If you rely on News Feed in Facebook to find my posts, you're missing most of them. On average, only 16% of updates in Facebook make it into News Feeds. Let me suggest that you subscribe to me in Facebook, follow me on Twitter (@ccengct), or use an RSS reader.

Friday, September 3, 2010

What you write (or have written) remains forever

Arrested for possessing cocaine in Las Vegas on Aug 27, celebrity Paris Hilton initially claimed that the purse in which cocaine was found belongs to someone else, reports TMZ.com. Two days later, she changed her story and confirmed that the purse was indeed hers. Someone else must have borrowed it and deposited the cocaine, she says, either inadvertently or deliberately.

Perhaps Hilton changed her story because she remembered – or someone pointed out to her – that in July she had posted a photograph of the purse in question on Twitter with the caption “Love My New Chanel Purse I got Today”.

Life on the Internet is largely indelible. Although Facebook, for example, provides a way to delete one’s account in a draconian fashion, tidbits in Facebook (and perhaps your entire record) may remain in various search engines or archive sites. One must assume that whatever one posts to the Internet will be accessible throughout eternity. I’m certainly aware of that when I write these blog entries.

Several times a year since the 1980s, newpapers and magazines have printed my letters to the editor. Although in theory they are searchable in paper or microfilm archives, in practice the likelihood that anyone interested in my history – that’s difficult to imagine -- could find them has been quite low. Even if you can find them, retrieving them is expensive. The Raleigh News & Observer has my letters they’ve published since 1990 in their online archives, but it costs $2.95 each to read them.

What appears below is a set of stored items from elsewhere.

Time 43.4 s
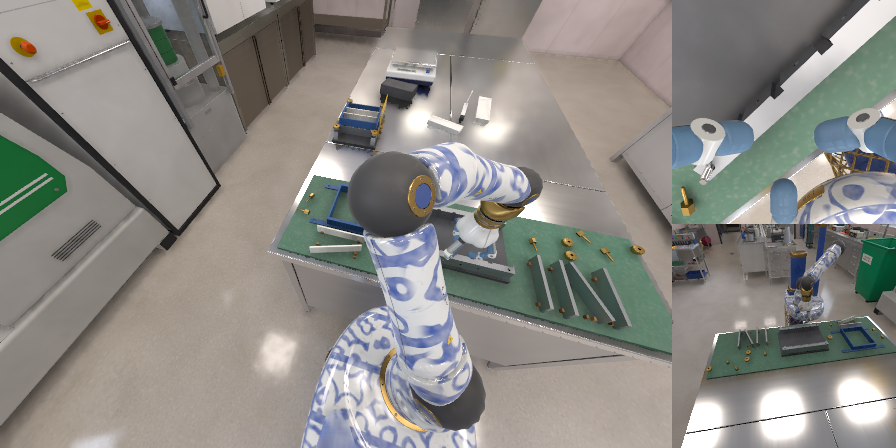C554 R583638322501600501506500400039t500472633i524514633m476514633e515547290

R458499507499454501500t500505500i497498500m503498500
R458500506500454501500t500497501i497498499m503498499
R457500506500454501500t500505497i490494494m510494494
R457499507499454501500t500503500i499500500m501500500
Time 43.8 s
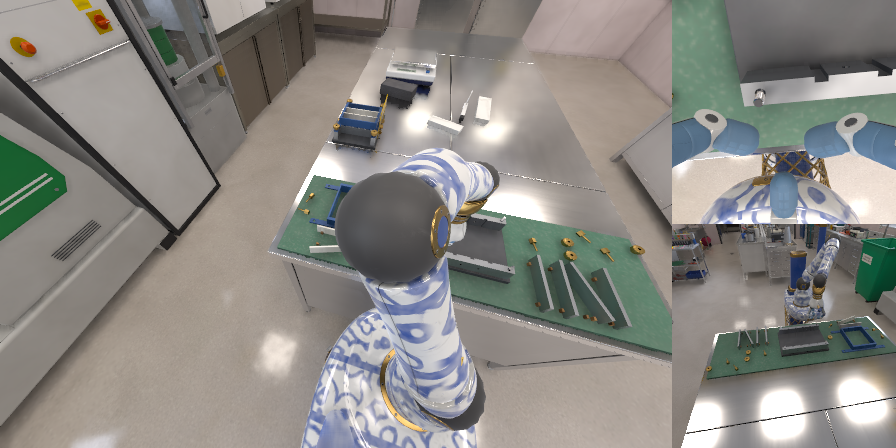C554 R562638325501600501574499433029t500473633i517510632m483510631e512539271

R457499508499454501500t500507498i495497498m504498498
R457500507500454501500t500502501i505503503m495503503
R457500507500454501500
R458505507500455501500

However, Google Books has begun digitizing books and placing them online in searchable form. Recently I researched a question of history in the Episcopal Diocese of North Carolina, and I was surprised to find annual records of the Diocese from the 1890s freely available online. Google is digitizing recent books, too -- to such an extent that there is ongoing controversy about copyrights. It's only a matter of time until Google targets magazines and newspapers. Anything that’s extant in print or microfilm can and eventually will appear on the Internet.

Indelibility – a rather uncommon word, until now – has its pluses and minuses. I suspect it will shape society in unpredictable ways.